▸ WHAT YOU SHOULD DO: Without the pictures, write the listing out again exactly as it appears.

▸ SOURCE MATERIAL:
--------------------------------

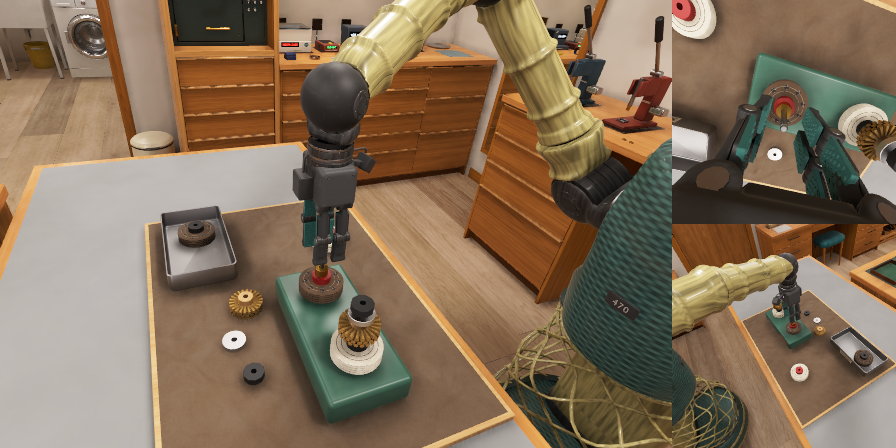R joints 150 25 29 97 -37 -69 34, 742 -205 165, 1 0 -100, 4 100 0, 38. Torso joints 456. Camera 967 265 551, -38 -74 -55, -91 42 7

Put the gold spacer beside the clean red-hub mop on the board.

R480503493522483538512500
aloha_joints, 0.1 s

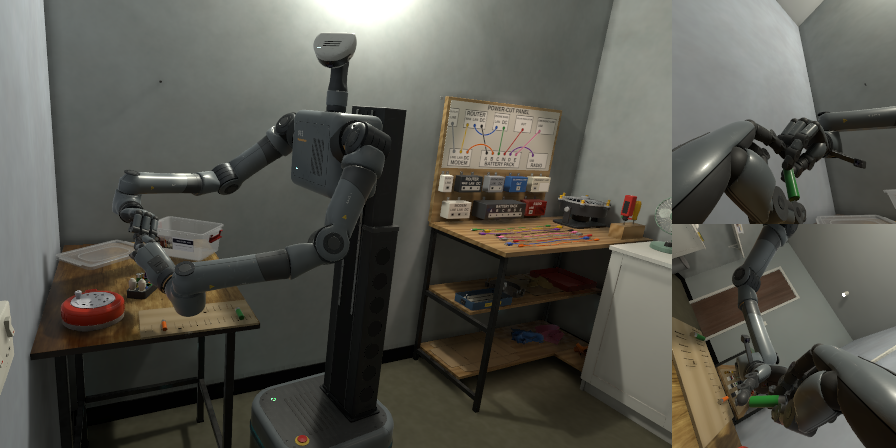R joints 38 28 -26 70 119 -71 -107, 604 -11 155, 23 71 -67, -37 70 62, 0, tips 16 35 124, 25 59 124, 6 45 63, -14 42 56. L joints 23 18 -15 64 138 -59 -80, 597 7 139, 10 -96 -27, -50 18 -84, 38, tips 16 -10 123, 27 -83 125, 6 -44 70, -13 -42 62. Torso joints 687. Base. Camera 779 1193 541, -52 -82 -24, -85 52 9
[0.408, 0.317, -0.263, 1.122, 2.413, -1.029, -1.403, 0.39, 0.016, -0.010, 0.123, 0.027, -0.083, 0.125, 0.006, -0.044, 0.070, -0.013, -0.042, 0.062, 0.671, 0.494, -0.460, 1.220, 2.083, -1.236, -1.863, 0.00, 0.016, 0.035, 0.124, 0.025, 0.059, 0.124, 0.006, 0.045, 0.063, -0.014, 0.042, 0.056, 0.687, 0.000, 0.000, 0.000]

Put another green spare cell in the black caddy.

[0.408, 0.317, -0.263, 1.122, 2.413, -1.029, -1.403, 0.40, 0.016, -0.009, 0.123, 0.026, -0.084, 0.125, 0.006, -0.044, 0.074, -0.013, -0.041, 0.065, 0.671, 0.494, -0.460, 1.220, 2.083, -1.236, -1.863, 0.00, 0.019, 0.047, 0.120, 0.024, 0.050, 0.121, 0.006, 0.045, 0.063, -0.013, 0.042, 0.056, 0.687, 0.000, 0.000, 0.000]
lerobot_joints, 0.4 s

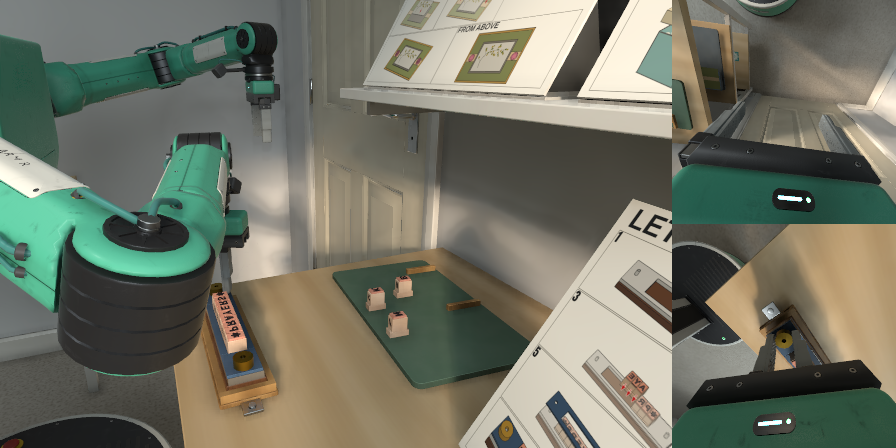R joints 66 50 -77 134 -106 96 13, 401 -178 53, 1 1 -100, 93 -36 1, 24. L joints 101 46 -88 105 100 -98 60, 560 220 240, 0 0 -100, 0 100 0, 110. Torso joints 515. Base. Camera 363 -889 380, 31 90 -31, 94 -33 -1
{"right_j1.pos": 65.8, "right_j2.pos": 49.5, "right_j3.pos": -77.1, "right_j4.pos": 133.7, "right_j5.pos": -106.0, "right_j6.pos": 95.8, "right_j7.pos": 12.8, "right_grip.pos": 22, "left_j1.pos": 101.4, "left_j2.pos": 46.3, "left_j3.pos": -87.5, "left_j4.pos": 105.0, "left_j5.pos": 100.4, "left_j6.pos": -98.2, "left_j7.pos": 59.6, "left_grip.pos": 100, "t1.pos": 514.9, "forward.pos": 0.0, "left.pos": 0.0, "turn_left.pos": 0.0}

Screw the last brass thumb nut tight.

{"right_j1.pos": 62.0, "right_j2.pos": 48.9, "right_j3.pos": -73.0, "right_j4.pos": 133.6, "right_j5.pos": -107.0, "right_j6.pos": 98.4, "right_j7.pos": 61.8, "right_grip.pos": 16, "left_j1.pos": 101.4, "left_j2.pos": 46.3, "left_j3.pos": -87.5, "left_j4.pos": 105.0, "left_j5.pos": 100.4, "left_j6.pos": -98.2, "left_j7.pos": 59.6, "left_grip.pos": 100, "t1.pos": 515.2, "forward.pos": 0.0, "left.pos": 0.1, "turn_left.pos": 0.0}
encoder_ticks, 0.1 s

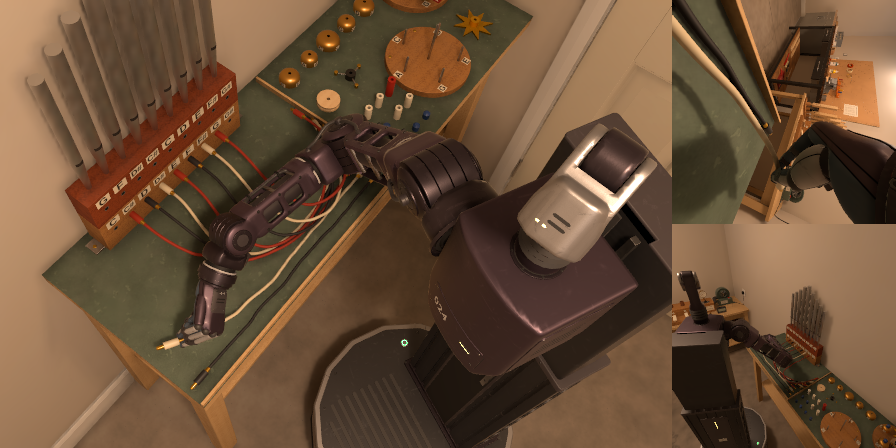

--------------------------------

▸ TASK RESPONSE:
R joints 150 25 29 97 -37 -69 34, 742 -205 165, 1 0 -100, 4 100 0, 38. Torso joints 456. Camera 967 265 551, -38 -74 -55, -91 42 7

Put the gold spacer beside the clean red-hub mop on the board.

R480503493522483538512500
aloha_joints, 0.1 s

R joints 38 28 -26 70 119 -71 -107, 604 -11 155, 23 71 -67, -37 70 62, 0, tips 16 35 124, 25 59 124, 6 45 63, -14 42 56. L joints 23 18 -15 64 138 -59 -80, 597 7 139, 10 -96 -27, -50 18 -84, 38, tips 16 -10 123, 27 -83 125, 6 -44 70, -13 -42 62. Torso joints 687. Base. Camera 779 1193 541, -52 -82 -24, -85 52 9
[0.408, 0.317, -0.263, 1.122, 2.413, -1.029, -1.403, 0.39, 0.016, -0.010, 0.123, 0.027, -0.083, 0.125, 0.006, -0.044, 0.070, -0.013, -0.042, 0.062, 0.671, 0.494, -0.460, 1.220, 2.083, -1.236, -1.863, 0.00, 0.016, 0.035, 0.124, 0.025, 0.059, 0.124, 0.006, 0.045, 0.063, -0.014, 0.042, 0.056, 0.687, 0.000, 0.000, 0.000]

Put another green spare cell in the black caddy.

[0.408, 0.317, -0.263, 1.122, 2.413, -1.029, -1.403, 0.40, 0.016, -0.009, 0.123, 0.026, -0.084, 0.125, 0.006, -0.044, 0.074, -0.013, -0.041, 0.065, 0.671, 0.494, -0.460, 1.220, 2.083, -1.236, -1.863, 0.00, 0.019, 0.047, 0.120, 0.024, 0.050, 0.121, 0.006, 0.045, 0.063, -0.013, 0.042, 0.056, 0.687, 0.000, 0.000, 0.000]
lerobot_joints, 0.4 s

R joints 66 50 -77 134 -106 96 13, 401 -178 53, 1 1 -100, 93 -36 1, 24. L joints 101 46 -88 105 100 -98 60, 560 220 240, 0 0 -100, 0 100 0, 110. Torso joints 515. Base. Camera 363 -889 380, 31 90 -31, 94 -33 -1
{"right_j1.pos": 65.8, "right_j2.pos": 49.5, "right_j3.pos": -77.1, "right_j4.pos": 133.7, "right_j5.pos": -106.0, "right_j6.pos": 95.8, "right_j7.pos": 12.8, "right_grip.pos": 22, "left_j1.pos": 101.4, "left_j2.pos": 46.3, "left_j3.pos": -87.5, "left_j4.pos": 105.0, "left_j5.pos": 100.4, "left_j6.pos": -98.2, "left_j7.pos": 59.6, "left_grip.pos": 100, "t1.pos": 514.9, "forward.pos": 0.0, "left.pos": 0.0, "turn_left.pos": 0.0}

Screw the last brass thumb nut tight.

{"right_j1.pos": 62.0, "right_j2.pos": 48.9, "right_j3.pos": -73.0, "right_j4.pos": 133.6, "right_j5.pos": -107.0, "right_j6.pos": 98.4, "right_j7.pos": 61.8, "right_grip.pos": 16, "left_j1.pos": 101.4, "left_j2.pos": 46.3, "left_j3.pos": -87.5, "left_j4.pos": 105.0, "left_j5.pos": 100.4, "left_j6.pos": -98.2, "left_j7.pos": 59.6, "left_grip.pos": 100, "t1.pos": 515.2, "forward.pos": 0.0, "left.pos": 0.1, "turn_left.pos": 0.0}
encoder_ticks, 0.1 s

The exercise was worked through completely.